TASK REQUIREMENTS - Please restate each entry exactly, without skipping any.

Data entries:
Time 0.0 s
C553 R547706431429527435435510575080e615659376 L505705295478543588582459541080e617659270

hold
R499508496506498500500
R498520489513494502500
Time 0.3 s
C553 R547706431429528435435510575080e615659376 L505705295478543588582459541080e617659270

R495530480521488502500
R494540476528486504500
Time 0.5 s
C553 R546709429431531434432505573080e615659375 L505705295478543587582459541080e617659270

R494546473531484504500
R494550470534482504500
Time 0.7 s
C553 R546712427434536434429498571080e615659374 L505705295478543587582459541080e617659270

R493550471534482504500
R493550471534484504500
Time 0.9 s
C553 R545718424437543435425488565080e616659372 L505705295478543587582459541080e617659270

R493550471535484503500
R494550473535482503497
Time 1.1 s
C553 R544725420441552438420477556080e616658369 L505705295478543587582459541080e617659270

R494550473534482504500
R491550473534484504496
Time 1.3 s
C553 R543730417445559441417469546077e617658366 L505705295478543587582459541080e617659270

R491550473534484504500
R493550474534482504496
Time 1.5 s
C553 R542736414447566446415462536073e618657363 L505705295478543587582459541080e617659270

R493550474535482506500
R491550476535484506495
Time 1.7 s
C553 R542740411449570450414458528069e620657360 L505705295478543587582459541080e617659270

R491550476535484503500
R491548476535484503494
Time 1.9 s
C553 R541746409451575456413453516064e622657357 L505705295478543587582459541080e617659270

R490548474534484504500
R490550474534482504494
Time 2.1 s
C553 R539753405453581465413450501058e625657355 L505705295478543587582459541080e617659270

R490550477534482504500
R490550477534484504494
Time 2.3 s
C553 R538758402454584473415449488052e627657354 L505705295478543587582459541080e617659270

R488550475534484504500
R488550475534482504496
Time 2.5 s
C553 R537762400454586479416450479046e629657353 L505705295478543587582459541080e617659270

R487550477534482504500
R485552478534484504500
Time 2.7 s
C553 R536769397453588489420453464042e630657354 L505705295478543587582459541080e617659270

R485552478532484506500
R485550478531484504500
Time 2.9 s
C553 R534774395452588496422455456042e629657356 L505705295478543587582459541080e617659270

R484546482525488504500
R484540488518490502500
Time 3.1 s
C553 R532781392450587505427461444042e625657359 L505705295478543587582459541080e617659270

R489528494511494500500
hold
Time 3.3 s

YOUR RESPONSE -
Time 0.0 s
C553 R547706431429527435435510575080e615659376 L505705295478543588582459541080e617659270

hold
R499508496506498500500
R498520489513494502500
Time 0.3 s
C553 R547706431429528435435510575080e615659376 L505705295478543588582459541080e617659270

R495530480521488502500
R494540476528486504500
Time 0.5 s
C553 R546709429431531434432505573080e615659375 L505705295478543587582459541080e617659270

R494546473531484504500
R494550470534482504500
Time 0.7 s
C553 R546712427434536434429498571080e615659374 L505705295478543587582459541080e617659270

R493550471534482504500
R493550471534484504500
Time 0.9 s
C553 R545718424437543435425488565080e616659372 L505705295478543587582459541080e617659270

R493550471535484503500
R494550473535482503497
Time 1.1 s
C553 R544725420441552438420477556080e616658369 L505705295478543587582459541080e617659270

R494550473534482504500
R491550473534484504496
Time 1.3 s
C553 R543730417445559441417469546077e617658366 L505705295478543587582459541080e617659270

R491550473534484504500
R493550474534482504496
Time 1.5 s
C553 R542736414447566446415462536073e618657363 L505705295478543587582459541080e617659270

R493550474535482506500
R491550476535484506495
Time 1.7 s
C553 R542740411449570450414458528069e620657360 L505705295478543587582459541080e617659270

R491550476535484503500
R491548476535484503494
Time 1.9 s
C553 R541746409451575456413453516064e622657357 L505705295478543587582459541080e617659270

R490548474534484504500
R490550474534482504494
Time 2.1 s
C553 R539753405453581465413450501058e625657355 L505705295478543587582459541080e617659270

R490550477534482504500
R490550477534484504494
Time 2.3 s
C553 R538758402454584473415449488052e627657354 L505705295478543587582459541080e617659270

R488550475534484504500
R488550475534482504496
Time 2.5 s
C553 R537762400454586479416450479046e629657353 L505705295478543587582459541080e617659270

R487550477534482504500
R485552478534484504500
Time 2.7 s
C553 R536769397453588489420453464042e630657354 L505705295478543587582459541080e617659270

R485552478532484506500
R485550478531484504500
Time 2.9 s
C553 R534774395452588496422455456042e629657356 L505705295478543587582459541080e617659270

R484546482525488504500
R484540488518490502500
Time 3.1 s
C553 R532781392450587505427461444042e625657359 L505705295478543587582459541080e617659270

R489528494511494500500
hold
Time 3.3 s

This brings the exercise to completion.